As the Church tried to understand Christianity and spread the Gospel message, she engaged in rigorous prayer, study and debate. This prepared the ground for future developments which benefited Western civilization. In a series of videos, The Catholic Church-Builder of Civilization, Thomas Woods discuses some of these developments. One of them is law.
He says that the Church unified law under the principle of natural law. The first modern legal system in Europe was cannon law. Thus, the Church introduced reason into court proceedings. Before this time, court rulings were quite arbitrary, and they often involved magical ordeals to determine a defendant’s innocence or guilt. The Church also said that rights were based on human nature and applied to all persons.
Fast forward to 1965 and Vatican II and the document, Gaudium et Spes. "At all times," it states, "the Church carries the responsibility of reading the signs of the times and of interpreting them in the light of the Gospel, if it is to carry out its task." This is the same task Jesus himself gave to his Church, "Teach them to carry out everything I have commanded you" (Mat 28:19).

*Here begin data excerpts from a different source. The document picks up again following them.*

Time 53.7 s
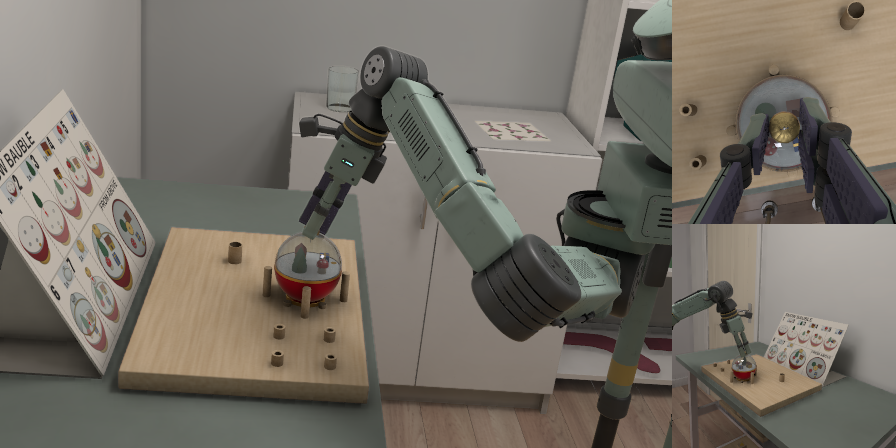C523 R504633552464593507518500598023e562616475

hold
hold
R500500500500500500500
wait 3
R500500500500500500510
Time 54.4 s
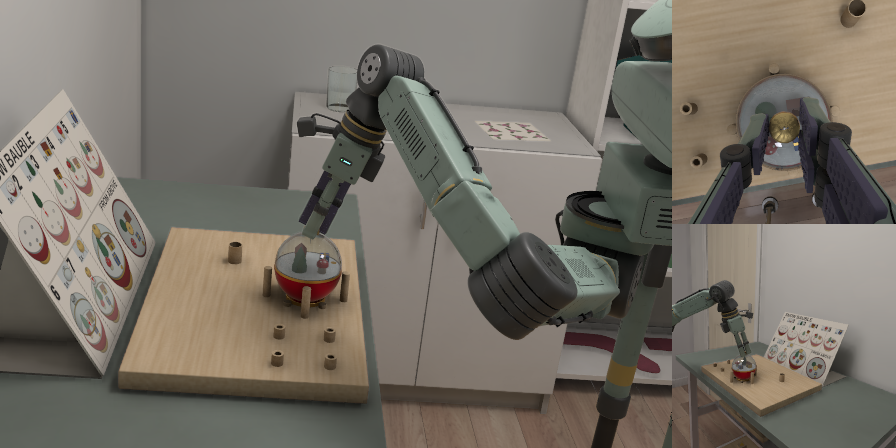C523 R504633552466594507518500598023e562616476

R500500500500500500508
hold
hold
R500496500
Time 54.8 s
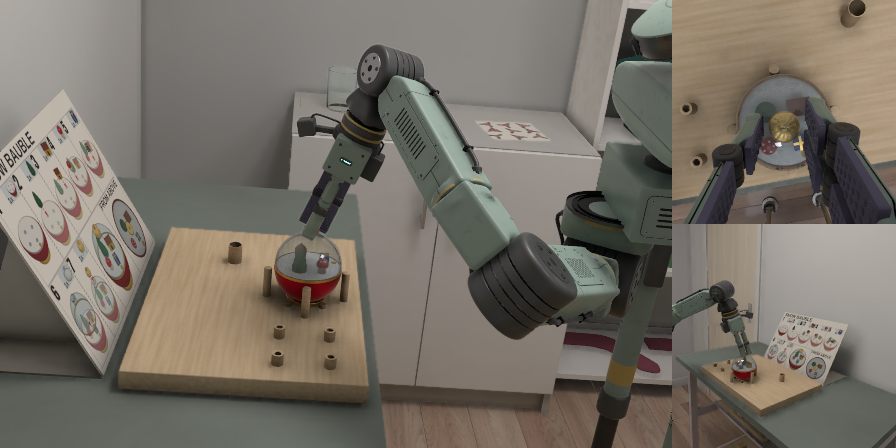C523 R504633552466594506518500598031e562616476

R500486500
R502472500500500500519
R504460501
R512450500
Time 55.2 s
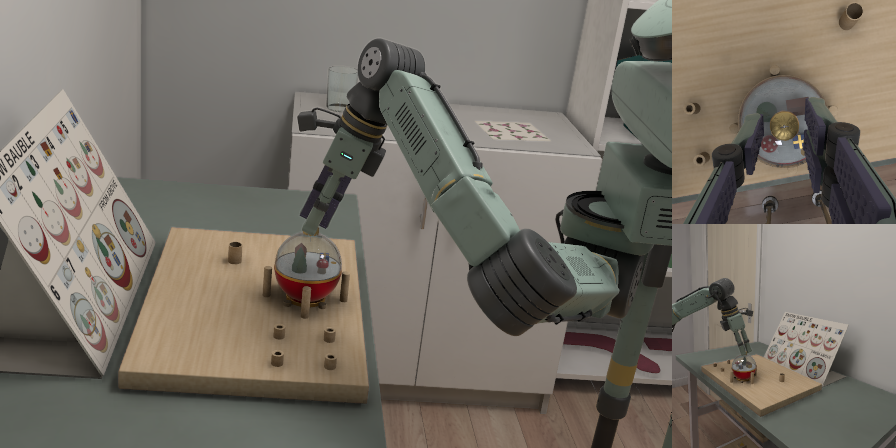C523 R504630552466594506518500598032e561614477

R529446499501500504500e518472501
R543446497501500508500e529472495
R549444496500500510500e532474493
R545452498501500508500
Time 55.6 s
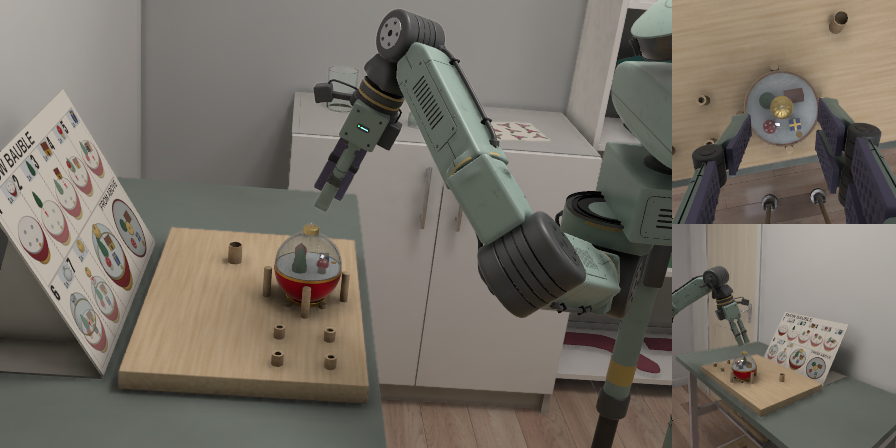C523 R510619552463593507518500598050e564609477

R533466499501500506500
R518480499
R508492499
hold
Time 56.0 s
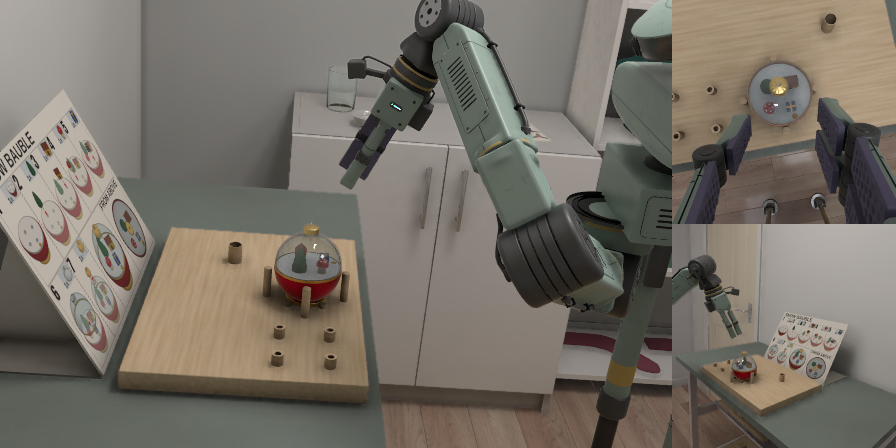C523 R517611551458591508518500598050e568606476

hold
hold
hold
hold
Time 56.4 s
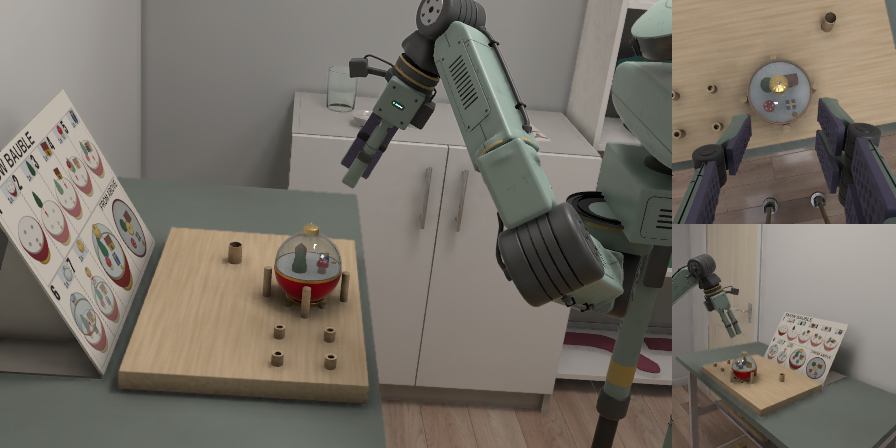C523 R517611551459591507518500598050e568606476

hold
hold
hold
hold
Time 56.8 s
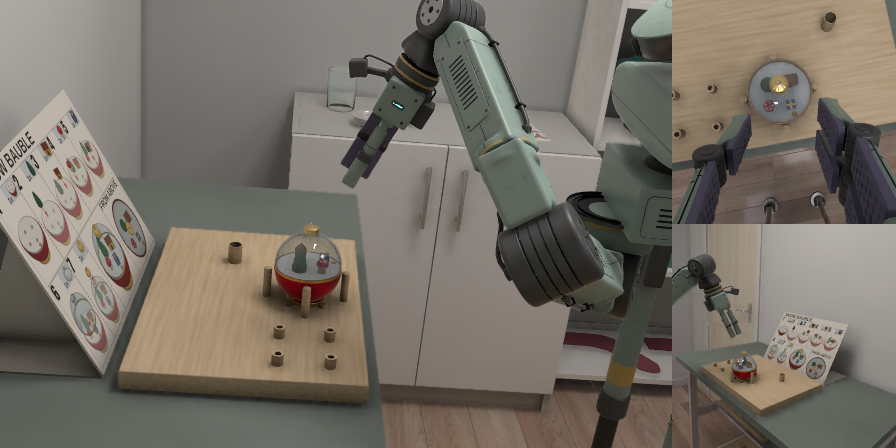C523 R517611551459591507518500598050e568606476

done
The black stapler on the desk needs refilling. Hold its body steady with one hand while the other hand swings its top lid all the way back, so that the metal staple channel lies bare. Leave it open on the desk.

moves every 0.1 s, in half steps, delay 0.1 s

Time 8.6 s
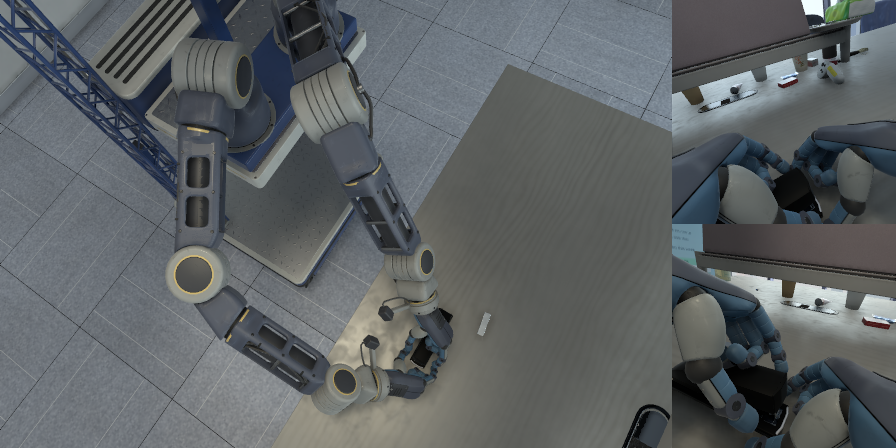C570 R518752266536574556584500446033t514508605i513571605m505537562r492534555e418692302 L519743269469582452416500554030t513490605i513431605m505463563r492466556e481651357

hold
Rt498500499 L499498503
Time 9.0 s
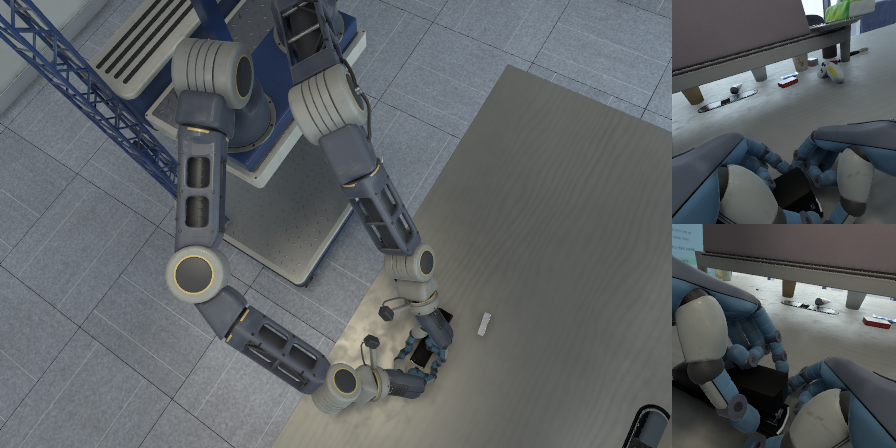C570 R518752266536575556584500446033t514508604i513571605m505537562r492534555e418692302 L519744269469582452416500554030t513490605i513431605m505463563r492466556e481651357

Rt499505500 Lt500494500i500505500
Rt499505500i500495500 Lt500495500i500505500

Comparing the constitutional democracies in Egypt and in America, helps us to read the signs of the times. We live in an age of anti-reason. Therefore, it seems that part of our mission as Christians living in the 21st century is to reintroduce reason into our societies, and the idea of government based on the rule of law and the idea of rights grounded in the natural law.
In this way, Christians can lay the groundwork that will help Muslims and Postmodernists accept the God who loved us so much that He gave us his only Son to redeem us by his death on a cross, which, I believe, is the meaning of the refrain, "On the first day of Christmas, my true love gave to me a partridge in a pear tree."